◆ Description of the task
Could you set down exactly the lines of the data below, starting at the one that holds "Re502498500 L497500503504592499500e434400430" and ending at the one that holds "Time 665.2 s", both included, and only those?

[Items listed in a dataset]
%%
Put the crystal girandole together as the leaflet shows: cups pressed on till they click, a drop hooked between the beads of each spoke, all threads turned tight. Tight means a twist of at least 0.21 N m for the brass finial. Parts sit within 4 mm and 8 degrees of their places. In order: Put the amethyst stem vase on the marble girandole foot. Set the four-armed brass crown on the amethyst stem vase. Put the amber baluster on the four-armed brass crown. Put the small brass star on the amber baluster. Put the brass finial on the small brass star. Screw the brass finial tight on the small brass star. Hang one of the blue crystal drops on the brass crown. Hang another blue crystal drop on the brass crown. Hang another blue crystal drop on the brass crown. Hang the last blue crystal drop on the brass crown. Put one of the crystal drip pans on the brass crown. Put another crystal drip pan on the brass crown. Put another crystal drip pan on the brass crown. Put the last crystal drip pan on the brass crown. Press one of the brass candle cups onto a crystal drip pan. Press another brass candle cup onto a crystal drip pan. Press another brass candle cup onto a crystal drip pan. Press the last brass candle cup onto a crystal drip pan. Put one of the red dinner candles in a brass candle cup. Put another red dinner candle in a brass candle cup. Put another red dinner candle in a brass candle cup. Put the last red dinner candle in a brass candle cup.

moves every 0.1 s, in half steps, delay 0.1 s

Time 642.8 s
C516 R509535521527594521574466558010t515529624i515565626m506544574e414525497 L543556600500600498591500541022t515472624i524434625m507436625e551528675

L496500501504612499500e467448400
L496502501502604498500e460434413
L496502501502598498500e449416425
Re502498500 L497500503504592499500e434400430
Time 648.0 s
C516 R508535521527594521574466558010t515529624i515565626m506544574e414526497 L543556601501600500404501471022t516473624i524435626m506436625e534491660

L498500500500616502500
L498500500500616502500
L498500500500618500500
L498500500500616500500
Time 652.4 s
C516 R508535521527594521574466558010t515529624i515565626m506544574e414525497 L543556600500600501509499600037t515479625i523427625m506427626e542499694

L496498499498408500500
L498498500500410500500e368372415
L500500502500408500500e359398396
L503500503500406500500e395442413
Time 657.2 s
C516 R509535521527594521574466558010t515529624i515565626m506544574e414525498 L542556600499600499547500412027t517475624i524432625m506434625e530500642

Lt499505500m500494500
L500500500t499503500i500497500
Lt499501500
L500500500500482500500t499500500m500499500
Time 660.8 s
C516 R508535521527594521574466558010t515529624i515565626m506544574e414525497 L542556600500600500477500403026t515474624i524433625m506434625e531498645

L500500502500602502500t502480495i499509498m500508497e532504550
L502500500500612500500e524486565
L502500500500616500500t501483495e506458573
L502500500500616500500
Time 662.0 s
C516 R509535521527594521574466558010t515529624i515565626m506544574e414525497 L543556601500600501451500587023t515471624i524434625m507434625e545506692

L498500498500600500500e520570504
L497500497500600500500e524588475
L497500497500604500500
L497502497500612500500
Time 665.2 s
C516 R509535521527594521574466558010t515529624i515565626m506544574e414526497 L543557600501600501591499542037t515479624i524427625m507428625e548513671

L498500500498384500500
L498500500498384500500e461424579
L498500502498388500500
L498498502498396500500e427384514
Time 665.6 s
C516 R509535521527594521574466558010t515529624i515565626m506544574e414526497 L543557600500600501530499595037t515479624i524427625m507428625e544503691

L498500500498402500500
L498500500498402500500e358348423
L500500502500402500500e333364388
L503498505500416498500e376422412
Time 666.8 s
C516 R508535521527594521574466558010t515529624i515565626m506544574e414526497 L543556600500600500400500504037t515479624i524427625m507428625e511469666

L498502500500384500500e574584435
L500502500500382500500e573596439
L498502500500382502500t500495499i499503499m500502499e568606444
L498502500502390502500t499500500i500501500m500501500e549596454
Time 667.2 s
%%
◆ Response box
Re502498500 L497500503504592499500e434400430
Time 648.0 s
C516 R508535521527594521574466558010t515529624i515565626m506544574e414526497 L543556601501600500404501471022t516473624i524435626m506436625e534491660

L498500500500616502500
L498500500500616502500
L498500500500618500500
L498500500500616500500
Time 652.4 s
C516 R508535521527594521574466558010t515529624i515565626m506544574e414525497 L543556600500600501509499600037t515479625i523427625m506427626e542499694

L496498499498408500500
L498498500500410500500e368372415
L500500502500408500500e359398396
L503500503500406500500e395442413
Time 657.2 s
C516 R509535521527594521574466558010t515529624i515565626m506544574e414525498 L542556600499600499547500412027t517475624i524432625m506434625e530500642

Lt499505500m500494500
L500500500t499503500i500497500
Lt499501500
L500500500500482500500t499500500m500499500
Time 660.8 s
C516 R508535521527594521574466558010t515529624i515565626m506544574e414525497 L542556600500600500477500403026t515474624i524433625m506434625e531498645

L500500502500602502500t502480495i499509498m500508497e532504550
L502500500500612500500e524486565
L502500500500616500500t501483495e506458573
L502500500500616500500
Time 662.0 s
C516 R509535521527594521574466558010t515529624i515565626m506544574e414525497 L543556601500600501451500587023t515471624i524434625m507434625e545506692

L498500498500600500500e520570504
L497500497500600500500e524588475
L497500497500604500500
L497502497500612500500
Time 665.2 s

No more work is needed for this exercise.